Sprinkle on popped corn to taste:

1 tablespoon ground cinnamon mixed with ¼ cup of coconut sugar. Store in jar.

Sprinkle on Grated Italian parmesan cheese mix (the shelf stable kind in a green can).

Trader Joe’s Chile Lime Sprinkle


Don’t Forget the Dog!                      


2 cups oat flour

¾ cup regular rolled oats

1 cup unsweetened organic applesauce (your own, of course)

1 extra large egg, beaten with a fork

Preheat oven to 350°F. Line cookie sheet with parchment paper.
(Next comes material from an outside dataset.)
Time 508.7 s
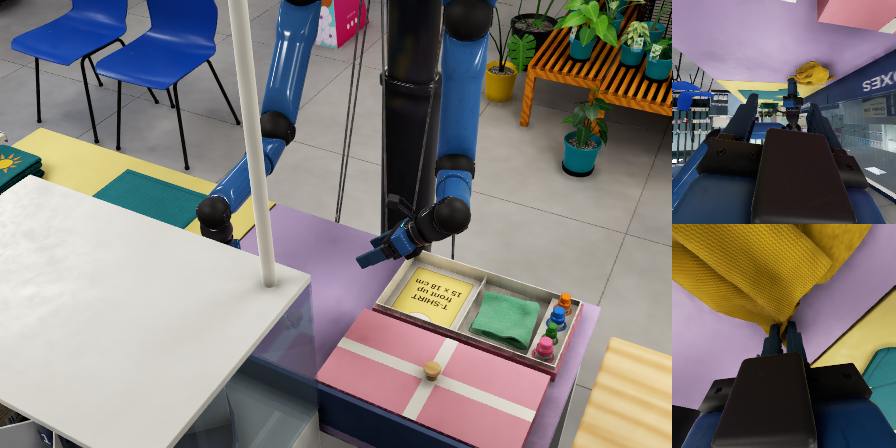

Mix together the flour and oats. Add applesauce and all but 1 tablespoon of egg.  Stir with wooden spoon until stiff dough forms. Roll in a rope and cut into 16 pieces. Roll each piece about 10” long, then form into a pretzel, pinching ends together. Brush remaining egg over each. Bake for 25-35 minutes. Cool and store airtight for up to 2 weeks or freeze. 1 pretzel=1 treat.




For the Feline

Catnip mice

Cut bullet-shaped tough fabric (heavy woven wool, denim, canvas) about 3”x 5”.

15” heavy string for each mouse tail

Hook and loop fastener (Velcro)

Dried catnip

Poly stuffing

Sew hook and loop fastener on both sides of flat end of mouse. With right sides together, stitch twice over the mouse catching in tail string near straight opening. Turn pocket and put in a bit of non-plastic stuffing to plump the body, then fill with dried catnip. Zip end closed. Include extra nip in a zip bag to replenish.